William de Leftwich Dodge (March 8, 1867 - March 25, 1935) was an American artist best known for his murals, which were commissioned for both public and private buildings.

==Early life and education==
Dodge was born at Liberty, Virginia, in the Piedmont near Lynchburg. In 1879, his mother, Mary de Leftwich Dodge, an aspiring artist, moved her family to Europe. After living initially in Munich they moved to Paris, where she worked on art. Dodge later followed her example and became an artist. He spent most of his childhood years in France, where his mother was working on art. He studied at the École des Beaux Arts and took first place in the examinations in 1881. He also studied under Jean-Léon Gérôme and with Raphaël Collin at the Académie Colarossi, and traveled to Munich for studies there.

==Career==
===Early commissions===
Dodge received early commissions that gained him attention in the United States, first at the Columbian Exposition of 1893 in Chicago where his mural "Glorification of the Arts and Sciences" adorned the interior dome of the Administration Building. The exposition was held to mark the 400th anniversary of Christopher Columbus's arrival in the New World. He was living in Paris when he applied for commissions for mural works for the Library of Congress, which he completed in 1895.

===New York City===
After he and his family settled in New York, Dodge taught at the Art Students League of New York and at Cooper Union.

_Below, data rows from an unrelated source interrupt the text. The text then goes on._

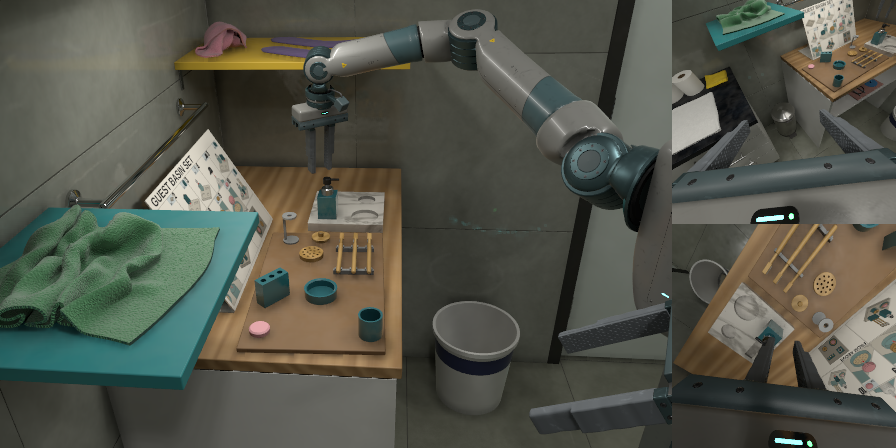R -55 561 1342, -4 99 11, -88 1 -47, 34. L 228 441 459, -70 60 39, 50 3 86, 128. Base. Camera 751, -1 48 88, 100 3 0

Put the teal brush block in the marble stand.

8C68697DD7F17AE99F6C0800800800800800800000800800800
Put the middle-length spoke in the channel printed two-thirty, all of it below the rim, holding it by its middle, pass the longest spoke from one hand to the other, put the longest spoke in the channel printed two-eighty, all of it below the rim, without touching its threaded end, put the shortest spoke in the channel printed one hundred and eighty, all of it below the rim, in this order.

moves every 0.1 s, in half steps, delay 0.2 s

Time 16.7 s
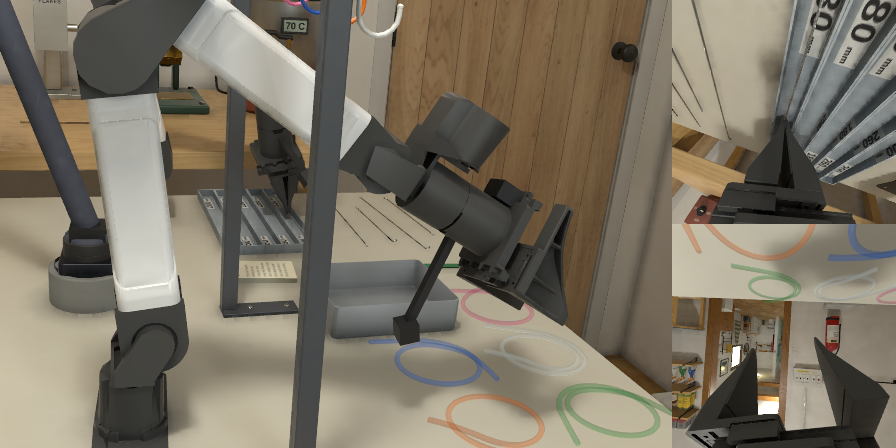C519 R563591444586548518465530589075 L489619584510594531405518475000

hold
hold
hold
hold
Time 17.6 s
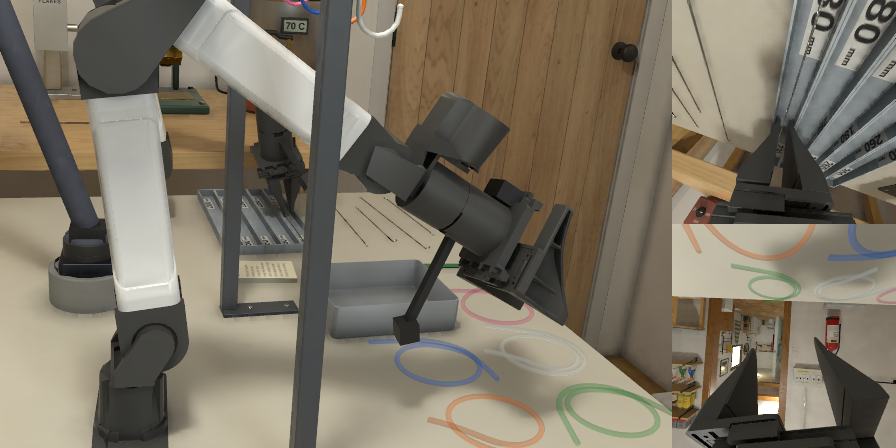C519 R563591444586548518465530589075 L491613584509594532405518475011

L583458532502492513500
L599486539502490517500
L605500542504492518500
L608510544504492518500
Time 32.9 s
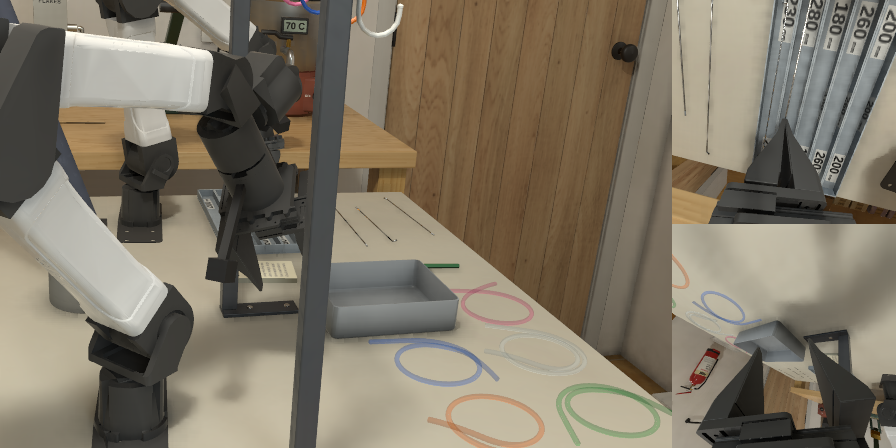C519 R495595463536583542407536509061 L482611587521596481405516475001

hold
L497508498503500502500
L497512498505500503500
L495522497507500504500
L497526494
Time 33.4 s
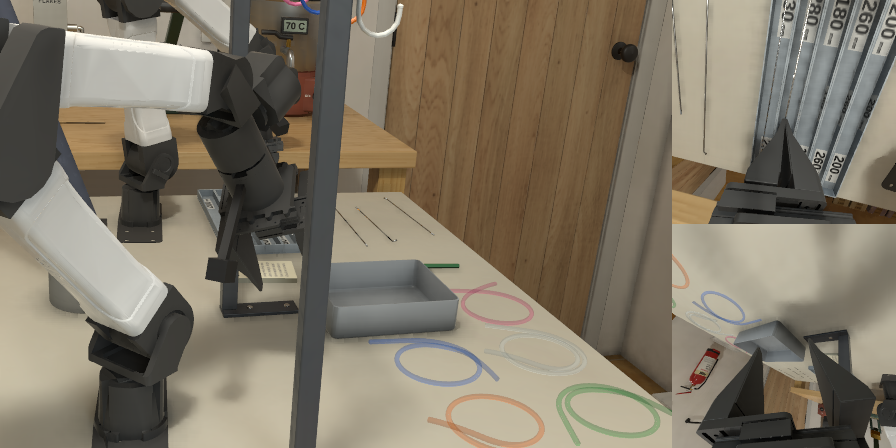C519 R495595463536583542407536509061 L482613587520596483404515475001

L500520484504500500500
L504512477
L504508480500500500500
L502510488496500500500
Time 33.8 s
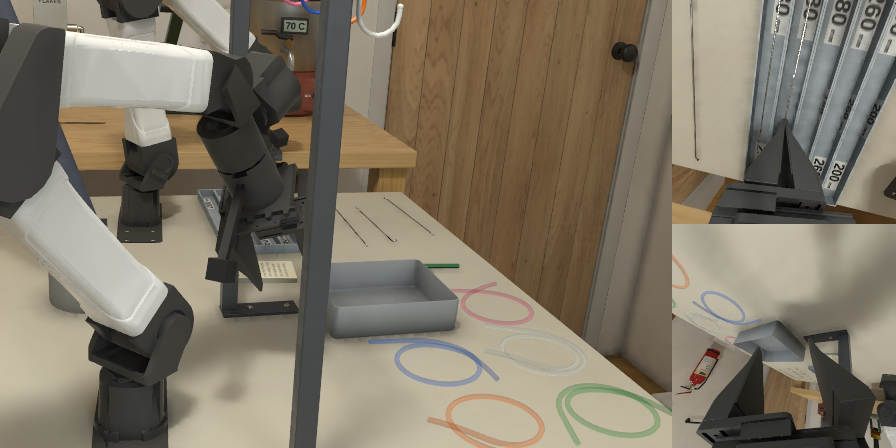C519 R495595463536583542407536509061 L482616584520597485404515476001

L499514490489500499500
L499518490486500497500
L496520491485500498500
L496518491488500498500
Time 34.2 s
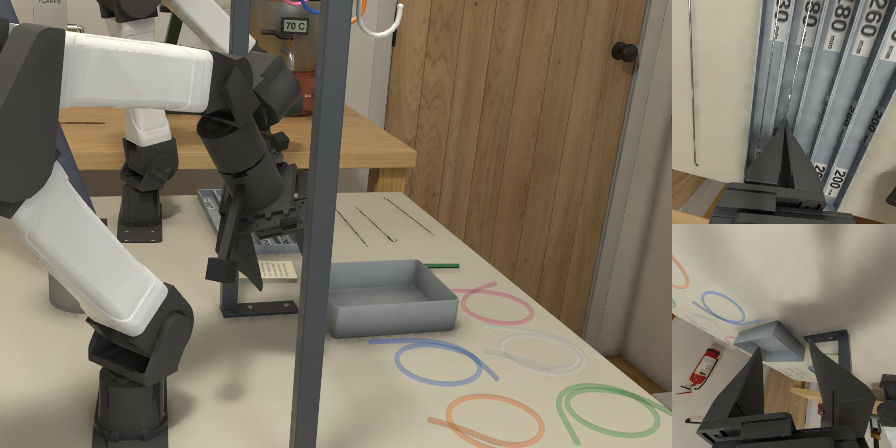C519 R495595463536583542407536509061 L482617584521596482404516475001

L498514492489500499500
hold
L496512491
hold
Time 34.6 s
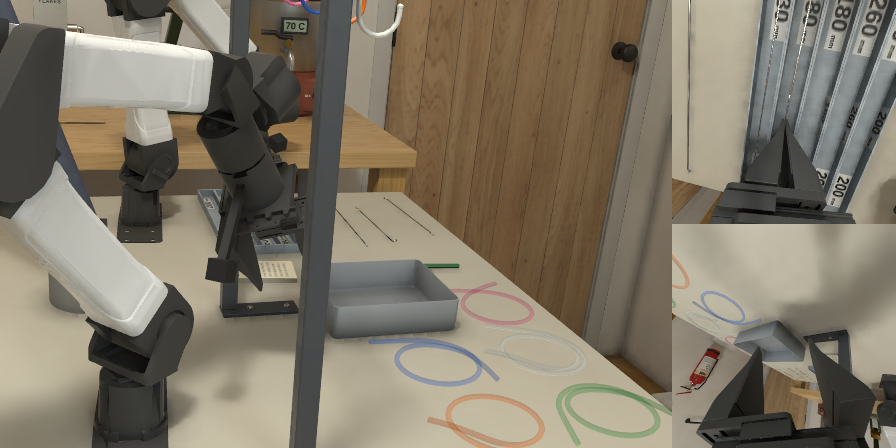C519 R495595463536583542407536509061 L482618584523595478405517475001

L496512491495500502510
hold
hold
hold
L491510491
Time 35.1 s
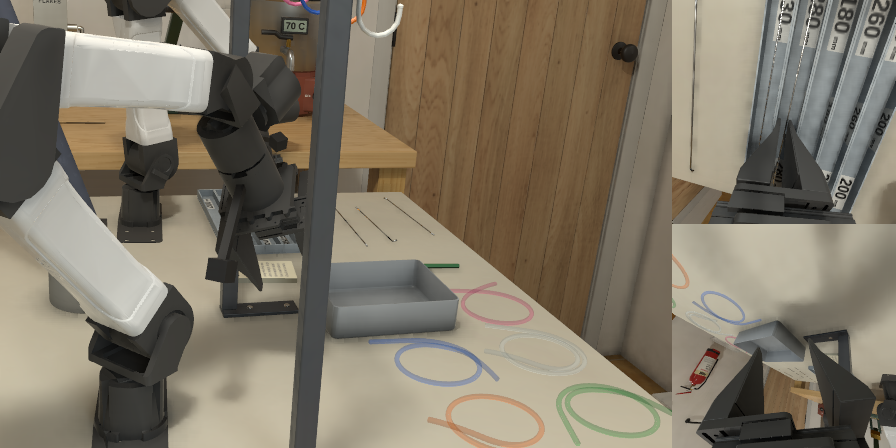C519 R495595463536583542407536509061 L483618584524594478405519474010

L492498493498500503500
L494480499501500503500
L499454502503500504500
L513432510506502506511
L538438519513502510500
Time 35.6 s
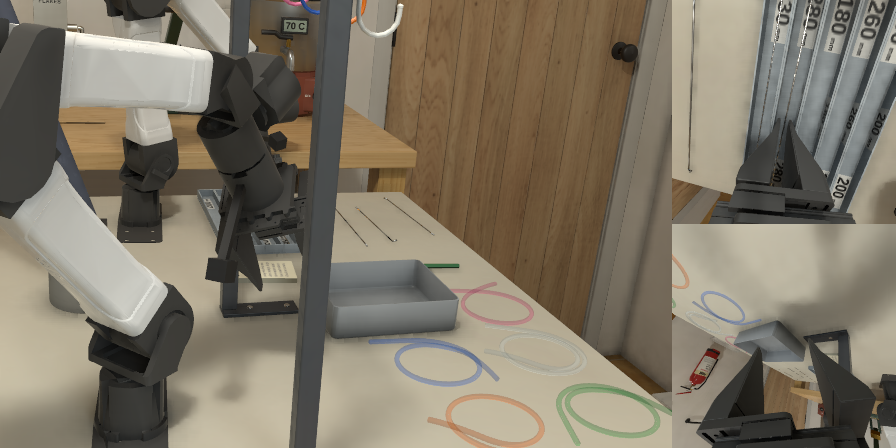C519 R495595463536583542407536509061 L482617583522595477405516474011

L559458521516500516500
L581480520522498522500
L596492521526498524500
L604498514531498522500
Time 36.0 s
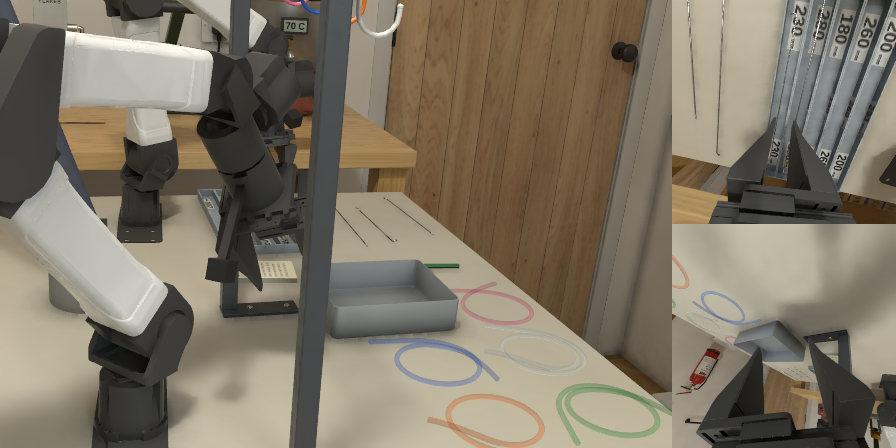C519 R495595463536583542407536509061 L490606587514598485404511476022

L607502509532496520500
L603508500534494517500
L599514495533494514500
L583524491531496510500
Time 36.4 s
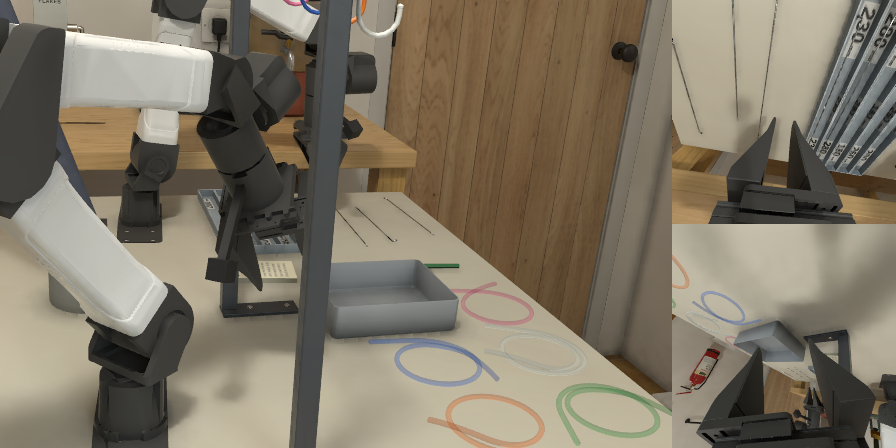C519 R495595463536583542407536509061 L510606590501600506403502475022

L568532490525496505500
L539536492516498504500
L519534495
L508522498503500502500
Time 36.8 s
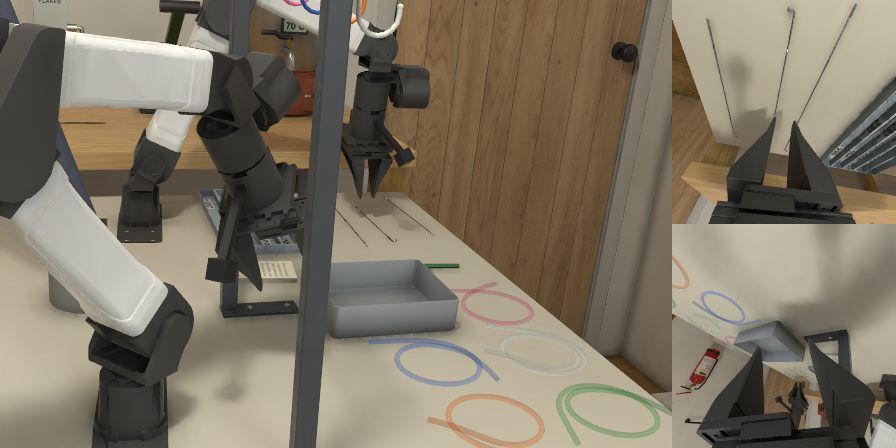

He became known as a muralist when the genre was at a peak of popularity, commissioned for major public buildings as well as hotels and mansions. Murals were seen as a kind of art that could reach directly to the people. Dodge drew on a variety of styles for his murals, settling on a heroic, neoclassical look. Achieving success with commissions for his murals, Dodge designed his family home in Setauket, Long Island, in 1906, the classical Villa Francesca, named after his wife.

In his private work, Dodge's paintings show the influence of Impressionism and Fauvism. Toward the end of his career, Dodge became interested in Mayan art. His work is held in the permanent collections of the Metropolitan Museum of Art and the National Academy of Design.

==Personal life==
Dodge's completion of a series of murals for the Library of Congress in 1895 enabled him to marry Francesca (Fanny) Theodora Bland Pryor, daughter of Sara Agnes Rice Pryor and Roger Atkinson Pryor of Virginia and New York. Her mother was a civic activist and author who published several books in the early 1900s; her father was an attorney and became a justice of the New York State Supreme Court.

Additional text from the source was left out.